The six terms of a G. P is 20 and the 12th term is 160. Find the common ratio and first term
To find the common ratio and first term of a geometric progression (G.P.), we can use the formulas:
For the nth term of a G.P.:
\[a_n = a_1 \cdot r^{(n-1)}\]
(Note: \(a_n\) represents the nth term, \(a_1\) represents the first term, and \(r\) represents the common ratio)
We are given that the 6th term (\(a_6\)) is equal to 20, so we can substitute those values into the formula:
\[20 = a_1 \cdot r^{(6-1)}\]
Simplifying the exponent:
\[20 = a_1 \cdot r^5 \quad (Equation 1)\]

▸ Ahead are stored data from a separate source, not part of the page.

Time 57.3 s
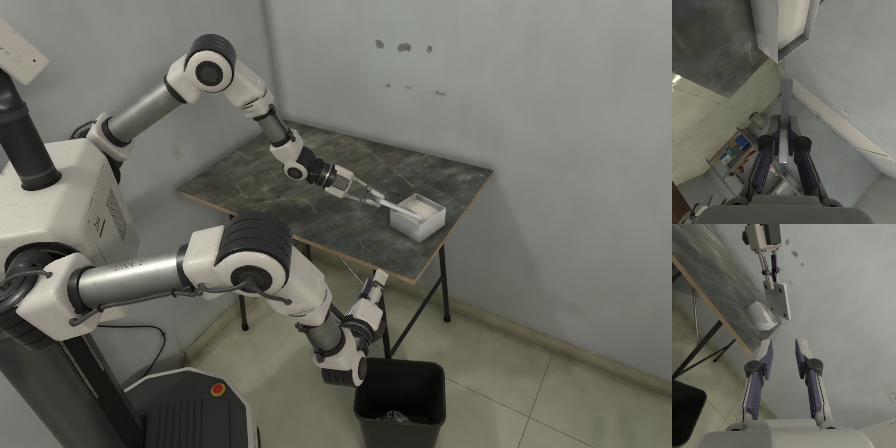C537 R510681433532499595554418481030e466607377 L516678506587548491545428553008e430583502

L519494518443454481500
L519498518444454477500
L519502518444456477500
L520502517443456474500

We are also given that the 12th term (\(a_{12}\)) is equal to 160, so we can substitute those values into the formula:
\[160 = a_1 \cdot r^{(12-1)}\]
Simplifying the exponent:
\[160 = a_1 \cdot r^{11} \quad (Equation 2)\]
Now we have a system of two equations (Equation 1 and Equation 2) with two unknowns (\(a_1\) and \(r\)). To solve this system, we can divide Equation 2 by Equation 1:
\[\frac{160}{20} = \frac{a_1 \cdot r^{11}}{a_1 \cdot r^5}\]
Simplifying:
\[8 = r^6\]
To find the value of \(r\), we can take the 6th root of both sides:
\[\sqrt[6]{8} = r\]
\[r = 2\]
Now that we have the value of \(r\), we can substitute it into Equation 1 to find the value of \(a_1\):
\[20 = a_1 \cdot 2^5\]
Simplifying:
\[20 = 32a_1\]
Dividing both sides by 32:
\[\frac{20}{32} = a_1\]
\[a_1 = \frac{5}{8}\]
Therefore, the common ratio (\(r\)) is 2, and the first term (\(a_1\)) is \(\frac{5}{8}\).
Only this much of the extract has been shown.